He woke up with a vague sense of uncertainty. Much earlier, in 2016, he had defended in New York that Acemoglu and Robinson in their “A Theory of Political Transitions” of 2001 had chosen on dubious grounds to package their message in dense mathematical language. This fits in with the suspicion that political power positions can be acquired through economic-discipline based knowledge asymmetries. A suspicion that was reinforced for him by documentaries such as Charles Ferguson’s “Inside Job” from 2010.

The piece is about a model that describes political dynamics (the ability to alternate between democracy and dictatorship) on the basis of political-economic cycles in which individual variables (rich-poor, extent of democratic control, willingness to revolution yes-no, income , expenditures, taxes), collective variables (tax level, democracy dictatorship, willingness to give democratic control) and memory variables (was there a revolution in the previous cycle yes-no) play a role.

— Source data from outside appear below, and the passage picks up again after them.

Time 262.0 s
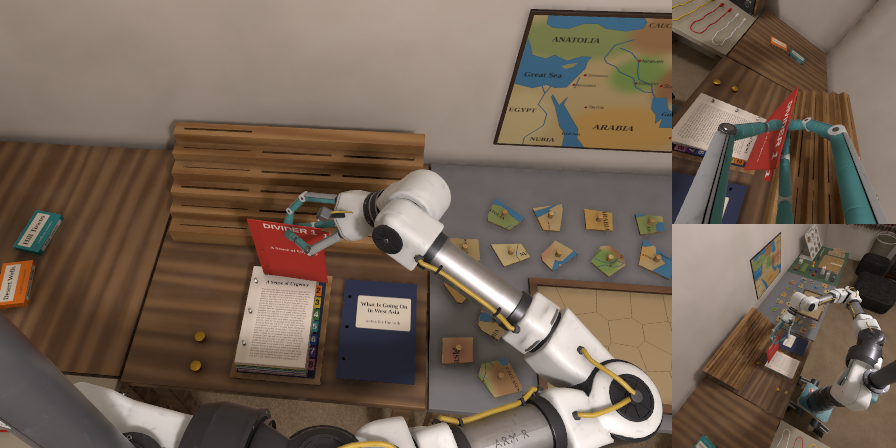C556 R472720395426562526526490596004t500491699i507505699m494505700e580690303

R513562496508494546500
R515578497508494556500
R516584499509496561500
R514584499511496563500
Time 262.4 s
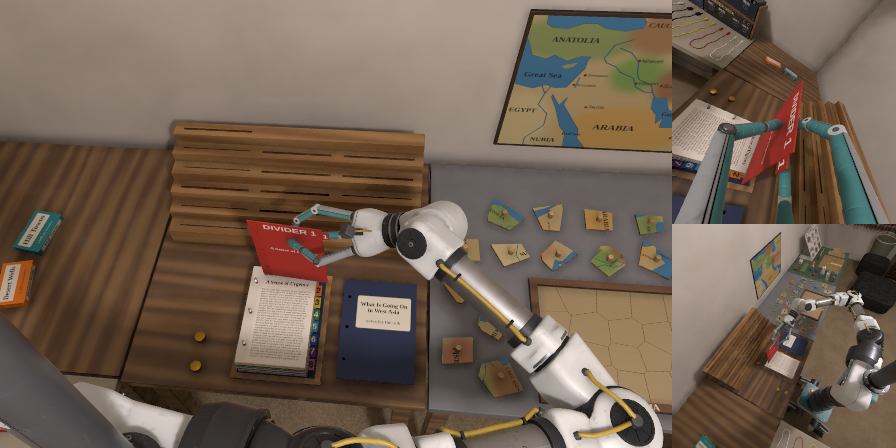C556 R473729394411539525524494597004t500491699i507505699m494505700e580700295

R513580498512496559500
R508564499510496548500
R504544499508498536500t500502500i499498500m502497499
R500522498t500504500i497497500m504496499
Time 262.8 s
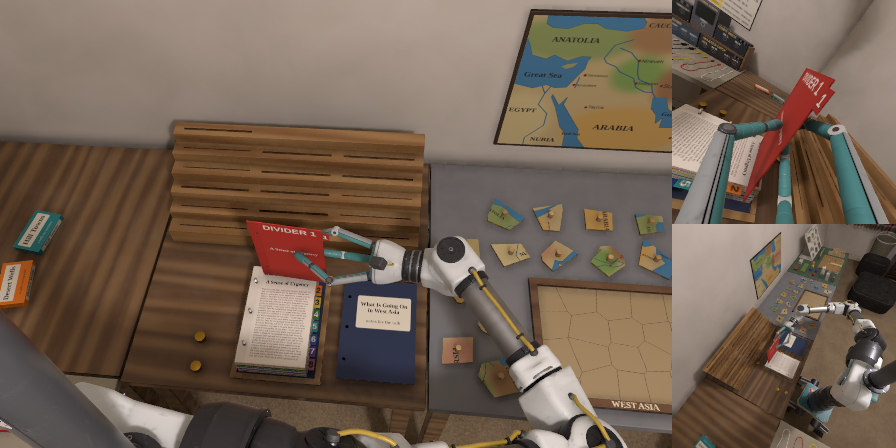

This set-up is perfectly suited to show with the help of agent-based simulation where heuristics can be made visible in a way that is clear to alpha minds. But a mathematical approach has been chosen that allows to define an equilibrium: roughly with “a pure-strategy Markov perfect equilibrium is the combination of strategies…

such that the equations (1) and (2) are solved.”

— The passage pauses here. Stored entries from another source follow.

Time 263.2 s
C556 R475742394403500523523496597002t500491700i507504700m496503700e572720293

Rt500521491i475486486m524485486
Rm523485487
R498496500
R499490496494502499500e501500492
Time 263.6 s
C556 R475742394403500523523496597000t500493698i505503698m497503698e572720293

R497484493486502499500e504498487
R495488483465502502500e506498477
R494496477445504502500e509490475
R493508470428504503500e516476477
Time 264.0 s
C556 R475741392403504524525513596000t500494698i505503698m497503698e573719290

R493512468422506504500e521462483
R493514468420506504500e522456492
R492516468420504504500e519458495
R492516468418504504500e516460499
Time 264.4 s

His problem with this approach is that the mathematical representation more or less obscures that, in order to make it operational at all, it requires an unacceptably extensive restriction of the parameter space that the model should support. A quote as an example: “We treat all poor agents as identical, and all members of the elite are also identical.” (p. 941) Since the model only knows these two types this reduces the mathematical complexity of a workforce and a networking elite to two straw or front men.

His uncertainty was based on the rock-solid trust that his brother, who is an economist, has in the qualities of Acemoglu and his people, and this has been increased by the last two books by Acemoglu and Robinson that contain qualitative analyzes of state forms and prosperity development (2012) and of the developments that relate the emergence, affirmation and loss of civil liberties (2019) to the dynamics in network configurations of economic, legal and political players (he characterizes them as different types of Leviathan).

These two books are a fantastic source for further research using simulations. Acemoglu’s Leviathan is then a complex adaptive system (something Hobbes has already foreseen) and his descriptions and analyzes lead to heuristics / hypotheses that can be modeled and whose initial values can be parameterized and whose effects can be analyzed and used for calibration. As a slow but deliberate form of deep learning.

And, oh yes: eco stands for household, and household encompasses more than just the wallet. The work of Acemoglu cs shows this quite clearly by becoming more ecological than economic over time.